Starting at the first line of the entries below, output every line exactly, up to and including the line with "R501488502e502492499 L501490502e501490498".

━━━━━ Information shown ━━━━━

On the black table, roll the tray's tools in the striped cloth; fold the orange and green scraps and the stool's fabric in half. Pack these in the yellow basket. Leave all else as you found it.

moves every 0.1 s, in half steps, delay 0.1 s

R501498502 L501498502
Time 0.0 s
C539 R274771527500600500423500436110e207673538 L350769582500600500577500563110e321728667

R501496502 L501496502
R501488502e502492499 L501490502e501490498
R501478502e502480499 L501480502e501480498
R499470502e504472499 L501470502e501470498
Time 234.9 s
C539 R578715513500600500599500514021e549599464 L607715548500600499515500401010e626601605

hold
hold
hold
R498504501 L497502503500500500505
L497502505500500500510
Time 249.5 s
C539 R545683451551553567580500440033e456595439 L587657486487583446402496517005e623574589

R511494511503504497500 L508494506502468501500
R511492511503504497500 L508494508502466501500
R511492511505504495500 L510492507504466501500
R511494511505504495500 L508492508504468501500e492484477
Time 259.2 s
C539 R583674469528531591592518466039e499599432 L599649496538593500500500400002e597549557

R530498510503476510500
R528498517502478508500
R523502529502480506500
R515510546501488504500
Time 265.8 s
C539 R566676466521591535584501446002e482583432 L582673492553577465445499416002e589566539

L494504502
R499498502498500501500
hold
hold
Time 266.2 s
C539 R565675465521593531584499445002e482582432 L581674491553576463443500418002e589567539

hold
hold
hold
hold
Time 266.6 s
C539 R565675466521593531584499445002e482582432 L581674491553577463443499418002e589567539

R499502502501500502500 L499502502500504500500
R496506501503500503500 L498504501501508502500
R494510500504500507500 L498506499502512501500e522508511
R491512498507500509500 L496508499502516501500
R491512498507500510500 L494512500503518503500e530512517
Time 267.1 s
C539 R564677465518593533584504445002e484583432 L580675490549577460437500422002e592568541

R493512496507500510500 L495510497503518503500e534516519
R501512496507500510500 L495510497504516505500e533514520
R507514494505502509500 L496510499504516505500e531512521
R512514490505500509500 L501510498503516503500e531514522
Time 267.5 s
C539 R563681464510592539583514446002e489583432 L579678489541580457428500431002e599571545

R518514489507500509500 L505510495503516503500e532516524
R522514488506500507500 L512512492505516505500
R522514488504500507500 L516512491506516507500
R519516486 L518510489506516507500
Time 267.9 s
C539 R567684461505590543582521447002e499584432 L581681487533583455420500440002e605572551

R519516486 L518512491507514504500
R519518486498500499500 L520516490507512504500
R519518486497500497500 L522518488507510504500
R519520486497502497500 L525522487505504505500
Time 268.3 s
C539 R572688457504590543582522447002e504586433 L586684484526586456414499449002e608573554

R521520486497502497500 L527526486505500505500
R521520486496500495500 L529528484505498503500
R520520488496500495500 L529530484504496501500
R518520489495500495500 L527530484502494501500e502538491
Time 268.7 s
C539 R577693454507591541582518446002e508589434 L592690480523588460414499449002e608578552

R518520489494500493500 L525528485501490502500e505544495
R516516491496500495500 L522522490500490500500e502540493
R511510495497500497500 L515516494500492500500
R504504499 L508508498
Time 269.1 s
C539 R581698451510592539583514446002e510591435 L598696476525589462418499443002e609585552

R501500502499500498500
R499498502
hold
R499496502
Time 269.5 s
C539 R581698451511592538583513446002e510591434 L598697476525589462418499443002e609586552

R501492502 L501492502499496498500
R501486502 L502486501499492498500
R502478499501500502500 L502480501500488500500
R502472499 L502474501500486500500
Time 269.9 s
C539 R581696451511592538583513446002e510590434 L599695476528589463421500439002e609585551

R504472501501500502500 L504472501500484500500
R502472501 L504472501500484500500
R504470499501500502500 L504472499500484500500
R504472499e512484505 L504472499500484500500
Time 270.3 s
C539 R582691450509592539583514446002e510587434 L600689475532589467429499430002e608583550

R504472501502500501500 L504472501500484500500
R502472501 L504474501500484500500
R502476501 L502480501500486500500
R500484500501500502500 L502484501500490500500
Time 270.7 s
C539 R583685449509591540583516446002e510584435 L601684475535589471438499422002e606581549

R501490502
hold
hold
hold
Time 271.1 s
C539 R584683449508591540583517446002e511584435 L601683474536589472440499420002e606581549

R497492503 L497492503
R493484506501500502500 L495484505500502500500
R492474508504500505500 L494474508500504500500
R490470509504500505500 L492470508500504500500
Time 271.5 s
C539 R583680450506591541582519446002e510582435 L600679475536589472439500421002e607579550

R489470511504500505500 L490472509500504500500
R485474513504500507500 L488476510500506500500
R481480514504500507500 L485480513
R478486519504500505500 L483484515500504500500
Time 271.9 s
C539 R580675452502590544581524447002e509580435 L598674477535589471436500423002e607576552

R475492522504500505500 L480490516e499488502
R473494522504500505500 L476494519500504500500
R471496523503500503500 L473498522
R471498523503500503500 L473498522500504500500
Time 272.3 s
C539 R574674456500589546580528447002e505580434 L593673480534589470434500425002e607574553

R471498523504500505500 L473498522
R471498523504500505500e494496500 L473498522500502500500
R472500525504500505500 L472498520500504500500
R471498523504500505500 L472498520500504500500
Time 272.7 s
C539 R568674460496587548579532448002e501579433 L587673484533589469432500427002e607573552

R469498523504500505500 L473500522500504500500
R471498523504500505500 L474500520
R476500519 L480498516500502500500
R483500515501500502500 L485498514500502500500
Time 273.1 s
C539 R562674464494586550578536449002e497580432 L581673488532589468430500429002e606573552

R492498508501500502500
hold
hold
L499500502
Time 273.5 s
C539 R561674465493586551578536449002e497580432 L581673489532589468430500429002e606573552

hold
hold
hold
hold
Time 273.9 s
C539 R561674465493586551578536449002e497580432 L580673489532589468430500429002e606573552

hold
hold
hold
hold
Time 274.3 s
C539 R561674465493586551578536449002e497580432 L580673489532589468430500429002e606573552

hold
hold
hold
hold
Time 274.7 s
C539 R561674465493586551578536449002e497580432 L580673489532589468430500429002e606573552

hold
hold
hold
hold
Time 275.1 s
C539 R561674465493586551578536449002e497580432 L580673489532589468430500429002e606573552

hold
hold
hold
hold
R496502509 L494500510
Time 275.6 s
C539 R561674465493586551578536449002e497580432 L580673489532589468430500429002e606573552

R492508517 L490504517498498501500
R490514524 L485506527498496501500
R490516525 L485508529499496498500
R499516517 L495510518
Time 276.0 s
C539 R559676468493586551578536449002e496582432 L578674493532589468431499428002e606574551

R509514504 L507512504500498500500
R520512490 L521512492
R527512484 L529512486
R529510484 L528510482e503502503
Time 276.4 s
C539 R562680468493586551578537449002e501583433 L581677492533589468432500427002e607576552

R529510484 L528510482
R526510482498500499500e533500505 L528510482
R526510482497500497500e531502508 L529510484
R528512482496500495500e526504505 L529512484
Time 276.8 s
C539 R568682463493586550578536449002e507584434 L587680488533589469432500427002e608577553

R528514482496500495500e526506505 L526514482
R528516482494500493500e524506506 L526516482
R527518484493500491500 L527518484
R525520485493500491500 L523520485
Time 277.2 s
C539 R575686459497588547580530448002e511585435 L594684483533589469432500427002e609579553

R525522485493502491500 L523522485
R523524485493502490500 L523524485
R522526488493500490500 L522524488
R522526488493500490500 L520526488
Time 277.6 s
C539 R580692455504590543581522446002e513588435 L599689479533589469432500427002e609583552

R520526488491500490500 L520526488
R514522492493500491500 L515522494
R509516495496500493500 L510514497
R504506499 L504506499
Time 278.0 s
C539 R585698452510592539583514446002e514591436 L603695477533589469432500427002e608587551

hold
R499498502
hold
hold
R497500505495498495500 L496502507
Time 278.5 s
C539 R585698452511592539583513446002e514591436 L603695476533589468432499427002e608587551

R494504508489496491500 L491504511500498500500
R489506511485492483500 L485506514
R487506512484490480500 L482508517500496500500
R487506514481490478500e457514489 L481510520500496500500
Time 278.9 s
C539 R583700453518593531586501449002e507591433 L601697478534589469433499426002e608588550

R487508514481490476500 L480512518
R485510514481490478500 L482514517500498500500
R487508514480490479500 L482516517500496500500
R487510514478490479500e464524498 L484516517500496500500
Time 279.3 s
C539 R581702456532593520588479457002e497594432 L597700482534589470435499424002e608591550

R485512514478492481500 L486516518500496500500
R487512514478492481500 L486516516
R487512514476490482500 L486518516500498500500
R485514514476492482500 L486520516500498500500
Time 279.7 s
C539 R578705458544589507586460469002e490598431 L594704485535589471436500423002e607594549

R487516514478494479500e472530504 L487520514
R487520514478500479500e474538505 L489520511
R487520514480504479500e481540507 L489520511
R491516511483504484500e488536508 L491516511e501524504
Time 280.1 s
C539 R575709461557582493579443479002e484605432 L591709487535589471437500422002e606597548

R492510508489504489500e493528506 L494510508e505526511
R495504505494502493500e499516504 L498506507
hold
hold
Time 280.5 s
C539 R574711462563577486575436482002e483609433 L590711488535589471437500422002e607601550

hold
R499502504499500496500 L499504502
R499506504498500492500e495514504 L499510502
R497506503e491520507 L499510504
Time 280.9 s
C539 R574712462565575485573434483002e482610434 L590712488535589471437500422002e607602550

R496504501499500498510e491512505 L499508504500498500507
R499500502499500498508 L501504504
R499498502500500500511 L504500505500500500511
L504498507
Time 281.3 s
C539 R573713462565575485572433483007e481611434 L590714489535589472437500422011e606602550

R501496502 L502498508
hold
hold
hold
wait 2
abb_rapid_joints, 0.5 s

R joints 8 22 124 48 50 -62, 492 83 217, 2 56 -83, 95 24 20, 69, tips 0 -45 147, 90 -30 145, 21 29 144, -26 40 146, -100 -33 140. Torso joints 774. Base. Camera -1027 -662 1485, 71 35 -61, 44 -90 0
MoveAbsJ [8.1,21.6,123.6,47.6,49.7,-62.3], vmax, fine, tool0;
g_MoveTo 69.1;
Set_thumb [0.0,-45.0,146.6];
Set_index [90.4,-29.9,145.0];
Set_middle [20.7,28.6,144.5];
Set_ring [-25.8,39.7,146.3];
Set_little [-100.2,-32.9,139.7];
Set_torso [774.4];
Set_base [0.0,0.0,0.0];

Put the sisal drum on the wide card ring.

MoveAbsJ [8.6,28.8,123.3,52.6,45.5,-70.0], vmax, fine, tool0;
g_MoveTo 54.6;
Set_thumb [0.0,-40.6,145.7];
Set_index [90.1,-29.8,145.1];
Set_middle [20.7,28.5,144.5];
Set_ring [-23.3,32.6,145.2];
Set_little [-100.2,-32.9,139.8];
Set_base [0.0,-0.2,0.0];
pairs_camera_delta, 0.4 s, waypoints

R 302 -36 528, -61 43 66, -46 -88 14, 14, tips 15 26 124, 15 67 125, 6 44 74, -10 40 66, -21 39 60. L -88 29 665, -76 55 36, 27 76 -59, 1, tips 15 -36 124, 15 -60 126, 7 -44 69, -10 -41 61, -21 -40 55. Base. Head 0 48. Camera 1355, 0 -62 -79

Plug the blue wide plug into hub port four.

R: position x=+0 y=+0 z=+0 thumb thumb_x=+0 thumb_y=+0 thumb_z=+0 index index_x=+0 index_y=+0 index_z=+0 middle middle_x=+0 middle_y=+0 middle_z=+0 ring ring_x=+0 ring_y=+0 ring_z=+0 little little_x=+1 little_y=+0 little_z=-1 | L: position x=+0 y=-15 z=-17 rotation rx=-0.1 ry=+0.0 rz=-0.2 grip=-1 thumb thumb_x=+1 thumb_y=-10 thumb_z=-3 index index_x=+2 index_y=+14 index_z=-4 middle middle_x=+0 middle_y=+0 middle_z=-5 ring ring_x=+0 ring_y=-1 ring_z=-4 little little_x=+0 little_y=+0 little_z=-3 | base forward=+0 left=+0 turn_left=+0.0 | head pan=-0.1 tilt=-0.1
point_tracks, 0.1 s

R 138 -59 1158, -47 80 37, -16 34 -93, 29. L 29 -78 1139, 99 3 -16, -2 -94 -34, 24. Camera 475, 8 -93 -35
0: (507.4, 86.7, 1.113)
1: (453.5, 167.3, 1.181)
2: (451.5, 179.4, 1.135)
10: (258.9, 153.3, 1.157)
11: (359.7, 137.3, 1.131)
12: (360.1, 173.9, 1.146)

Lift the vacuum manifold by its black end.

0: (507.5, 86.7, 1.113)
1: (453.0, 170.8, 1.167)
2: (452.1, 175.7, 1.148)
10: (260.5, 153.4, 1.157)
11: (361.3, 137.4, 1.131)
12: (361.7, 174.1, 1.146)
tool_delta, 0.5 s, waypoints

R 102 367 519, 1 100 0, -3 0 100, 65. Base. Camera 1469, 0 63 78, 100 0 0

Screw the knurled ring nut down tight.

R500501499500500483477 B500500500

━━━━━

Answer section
On the black table, roll the tray's tools in the striped cloth; fold the orange and green scraps and the stool's fabric in half. Pack these in the yellow basket. Leave all else as you found it.

moves every 0.1 s, in half steps, delay 0.1 s

R501498502 L501498502
Time 0.0 s
C539 R274771527500600500423500436110e207673538 L350769582500600500577500563110e321728667

R501496502 L501496502
R501488502e502492499 L501490502e501490498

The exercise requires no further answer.